Feature
How the NYTimes Music Team uses Highnote to produce original music for podcasts, games, + more
Highnote
Posted
March 13, 2024
The New York Times music team uses Highnote to collaborate on music and sound design projects for podcasts such as Modern Love and The Daily.
Led by senior sound designer and composer Marian Lozano, Highnote allows the team to harmoniously power through project sprints and quickly provide thorough yet efficient feedback while organizing each audio project in a centralized place. In addition to podcasts, the team has expanded the platform’s role to be integral for everything from game audio to social media projects.
By The Numbers:
15 Contributing Composers
2-4 Projects Weekly
3-5 Rounds of edits per piece
4 Core Composers
Challenge:
The New York Times’ music department consists of four core and 15 contributing composers who develop audio for the entire media company across advertising, games, the newsroom, podcasts, and marketing. The lean team has to work nimbly while communicating effectively. As the music team’s responsibilities grew outside the newsroom, they lacked a standardized tool across departments, which slowed down and complicated their process.
“Once our music wing was official, the volume of our projects grew exponentially. When they started coming from outside of the newsroom, it became harder to use a standardized tool. For instance, the audio and video teams use Lucid Link, but the games team doesn’t. It was difficult to find the right format for sending deliverables and getting feedback from people. Before Highnote, everyone dumped audio files into Slack—it became super cluttered with threaded feedback and incorrect timestamps.
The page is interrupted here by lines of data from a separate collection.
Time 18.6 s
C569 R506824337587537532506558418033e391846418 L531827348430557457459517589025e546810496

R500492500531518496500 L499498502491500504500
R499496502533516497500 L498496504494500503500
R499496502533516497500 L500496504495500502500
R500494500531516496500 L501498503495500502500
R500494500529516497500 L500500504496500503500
There were a lot of holes in our process and we hadn't figured out a way to work cleanly across the team.” said Marion Lozano, Composer + Engineer at NYTimes.
Solution:
Highnote was the obvious tool of choice for The New York Times music department. It has become their mission-critical feedback tool with its precise commenting feature; sharable external links; intuitive interface; and ability to attach briefs, scripts, transcripts, reference playlists, accompanying articles, and video links. The team also uses Highnote as a project management tool for day-to-day organization, year-end progress tracking, and maintaining an archive for each department.
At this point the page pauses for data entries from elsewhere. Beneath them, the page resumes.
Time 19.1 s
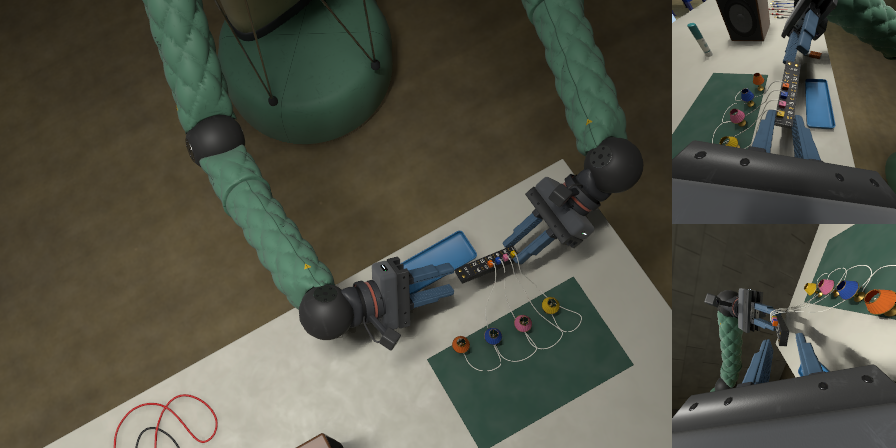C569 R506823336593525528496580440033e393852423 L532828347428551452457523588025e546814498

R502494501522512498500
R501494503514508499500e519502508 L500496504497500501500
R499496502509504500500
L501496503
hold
“As a senior composer, it's my responsibility to help the creative manager track the progress of the projects we’ve worked on so we can report back at the end of the year. That used to be very difficult to do as we work on several projects per week, and I’m not personally making music for each of them. With Highnote, I can quickly see what we're working on now, and what we have worked on in the past year. It has checked more boxes than we were anticipating.”
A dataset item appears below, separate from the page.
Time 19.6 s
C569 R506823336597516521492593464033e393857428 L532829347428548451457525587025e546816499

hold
“If someone is giving a timestamp on something, it's likely because they don’t know how to describe the instrument. We save time with Highnote because collaborators can drop a marker and our audio team doesn't have to listen over and over to figure out what they meant in their feedback. We can go to that precise second and hear and therefore fix or adjust what they’re referring to.”
Results:
Highnote quickly became the newly fledged music and audio team’s centralized and standardized place to work on all audio projects from start to finish. Marion can see all the work that’s being done - their progress, status, sticking points, and so on - all from one place. The audio team is now collaborating effectively and efficiently, completing projects in short sprints while also managing ongoing projects without friction. This resulted in a unified team delivering high-quality work to producers across the media company.
“The tool itself is so instrumental in what we do. I had so many meetings with deputy engineers to get approval for use, and I kept telling them, ‘You can't take this away from us at this point. It's something we use all of the time.’ I can't think of a real feedback process before Highnote—it was just Slack and not fun.